I want whoever reads this story to feel the grit in his eyes. I want him to feel his heart trying to jump out of his chest. And when he reads the last page, I want him to lay this book down and to tip-toe into his kids’ bedrooms to tuck them in.

And then, I want him to whisper that little prayer that Digger O’Dell used to say. If Digger thought of praying sometimes, as tough as he was, then none of us should feel too big to say one, especially over sleeping children.

I think that this has ruined me for the East. When I get done with this story, I am probably going to move out west. I feel changed by this.

I’m just not a city boy any longer. I am done reporting on drug wars and the weekend body count downtown. The Rocky Mountain country is in my blood now and all I know is that I have to get back to it. That is, if I want to thrive, I do.

My newspaper chain got all the good out of me there was to get. They came out ahead on the deal.

I will get on some newspaper somewhere between the Sacramento Bee and the Idaho State Journal in Pocatello. The Bozeman Daily Chronicle made it though. Others that were closer-in have closed up for a while, like the Idaho Falls Post Register—but they’ll be back. From here on, I just want to report on ranch life and the fingerling releases by state fish hatcheries. Maybe I will tell the story of the forests as they are coming back. Life will find a way.

Without exception, anyone who was close to this, and survived, is happier than anyone I had ever known before this happened. The starkest example of this is Byron Cody from the Earth Mechanics Institute. He has since bought himself a little place in Northern Florida with the money that NPR raised for him.
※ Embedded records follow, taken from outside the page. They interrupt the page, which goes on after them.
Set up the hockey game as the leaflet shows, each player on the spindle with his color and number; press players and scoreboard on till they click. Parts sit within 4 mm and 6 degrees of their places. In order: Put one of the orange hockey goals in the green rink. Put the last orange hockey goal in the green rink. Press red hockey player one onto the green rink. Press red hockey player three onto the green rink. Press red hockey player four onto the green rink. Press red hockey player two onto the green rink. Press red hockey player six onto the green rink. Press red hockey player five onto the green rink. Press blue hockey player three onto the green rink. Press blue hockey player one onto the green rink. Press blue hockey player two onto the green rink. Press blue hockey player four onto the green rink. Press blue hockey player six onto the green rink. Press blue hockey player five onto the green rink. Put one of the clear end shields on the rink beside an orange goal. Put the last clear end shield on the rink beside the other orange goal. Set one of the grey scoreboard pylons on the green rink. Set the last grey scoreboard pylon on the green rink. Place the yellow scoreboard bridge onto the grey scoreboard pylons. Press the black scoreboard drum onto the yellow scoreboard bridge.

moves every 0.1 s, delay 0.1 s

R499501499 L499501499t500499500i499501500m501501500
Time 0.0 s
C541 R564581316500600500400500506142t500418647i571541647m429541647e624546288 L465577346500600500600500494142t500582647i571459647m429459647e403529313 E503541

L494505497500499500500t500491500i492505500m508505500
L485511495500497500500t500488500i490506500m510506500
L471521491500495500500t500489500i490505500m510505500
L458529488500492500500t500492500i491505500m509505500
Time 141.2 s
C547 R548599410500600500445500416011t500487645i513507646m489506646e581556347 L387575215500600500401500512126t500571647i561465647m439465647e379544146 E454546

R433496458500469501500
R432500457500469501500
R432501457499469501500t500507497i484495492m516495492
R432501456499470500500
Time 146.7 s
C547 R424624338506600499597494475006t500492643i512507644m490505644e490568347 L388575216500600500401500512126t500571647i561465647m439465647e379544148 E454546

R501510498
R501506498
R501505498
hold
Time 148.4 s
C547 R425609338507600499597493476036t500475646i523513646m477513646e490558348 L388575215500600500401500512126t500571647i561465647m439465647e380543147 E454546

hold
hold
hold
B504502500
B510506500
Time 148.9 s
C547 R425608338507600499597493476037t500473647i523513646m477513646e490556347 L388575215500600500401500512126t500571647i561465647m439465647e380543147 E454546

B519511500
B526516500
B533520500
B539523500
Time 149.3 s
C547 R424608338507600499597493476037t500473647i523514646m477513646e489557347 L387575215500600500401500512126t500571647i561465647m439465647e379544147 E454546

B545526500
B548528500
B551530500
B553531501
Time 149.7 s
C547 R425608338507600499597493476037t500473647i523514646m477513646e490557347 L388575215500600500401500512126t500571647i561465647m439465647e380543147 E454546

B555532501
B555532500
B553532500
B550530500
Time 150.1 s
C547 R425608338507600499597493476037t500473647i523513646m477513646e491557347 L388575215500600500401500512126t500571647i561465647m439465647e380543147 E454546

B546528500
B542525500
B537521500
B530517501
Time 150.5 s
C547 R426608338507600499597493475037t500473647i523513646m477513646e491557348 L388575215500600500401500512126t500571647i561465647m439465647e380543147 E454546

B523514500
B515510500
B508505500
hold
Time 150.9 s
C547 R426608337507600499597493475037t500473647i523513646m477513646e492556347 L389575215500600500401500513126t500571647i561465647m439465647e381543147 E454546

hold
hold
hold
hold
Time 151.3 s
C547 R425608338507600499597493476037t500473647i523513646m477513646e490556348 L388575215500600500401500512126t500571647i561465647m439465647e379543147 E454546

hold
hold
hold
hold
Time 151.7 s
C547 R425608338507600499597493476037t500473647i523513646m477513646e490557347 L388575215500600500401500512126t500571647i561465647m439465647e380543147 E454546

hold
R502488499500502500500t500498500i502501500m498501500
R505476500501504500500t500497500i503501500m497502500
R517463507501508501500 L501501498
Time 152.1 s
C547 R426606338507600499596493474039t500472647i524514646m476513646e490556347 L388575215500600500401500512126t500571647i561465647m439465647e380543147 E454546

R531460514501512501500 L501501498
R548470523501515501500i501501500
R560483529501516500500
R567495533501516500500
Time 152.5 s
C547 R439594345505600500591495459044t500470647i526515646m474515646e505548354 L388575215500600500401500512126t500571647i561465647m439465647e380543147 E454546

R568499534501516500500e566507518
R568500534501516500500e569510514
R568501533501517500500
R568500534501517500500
His wife left him the day after she saw him. He had lost both limbs on his left side. There is not enough remaining to attach prostheses to. But he’s got a Catholic nun looking after him, seven days a week. The rest of his left side is chewed up, the way the burns healed. But you would never know any of it to talk to him. I interviewed him when I returned east.

Everybody else who lived through this, I interviewed out west. For some reason this sort of people did not evacuate any farther than they thought they absolutely had to. But these folks are a different breed of cat than the ones back east. You can call them cowboys, if you like.

Millions of others slowly got themselves worked-up by the news on PBS, and they began to stream out from the West. You could buy a house cheap in Denver, if you had the nerve.

Millions went up into Canada. Some of them are finishing their second year up there. I think a lot of them just might stay put, now that it is warmer up there than it used to be.

This trip taught me a lot about Geology, and people, and about dogs, too. After a month out there, I felt almost like I could work as a roustabout or as a rigger. The only thing I never got to see, that I really wanted to, was those god-damned tunnel boring machines.

Later on, they gave me a plant tour through Subterranean Technologies, but it just was not the same thing. It was like Claire, compared to only a picture of Claire.

Sometimes life turns dangerous. The other animals know it. Maybe they hear things we do not. Or maybe we have a higher instinct that makes us head straight for trouble. Danger and opportunity are two sides of the same coin.

Sometimes folks will spend their whole lives being careful and then one day they will do something from which they can never recover, when only one moment later, nothing can ever be the same again. It can be some decision, an accident, a small mistake that passes through the unfair lens of fate and magnifies until the product of a life is undone.

Our word “Hell” comes from an Old English word meaning “to conceal.” This is what Claire and the Professor had come to Yellowstone for—to learn what was concealed below. Of course, Hell always threatens to break loose. Yet we are always surprised when it does.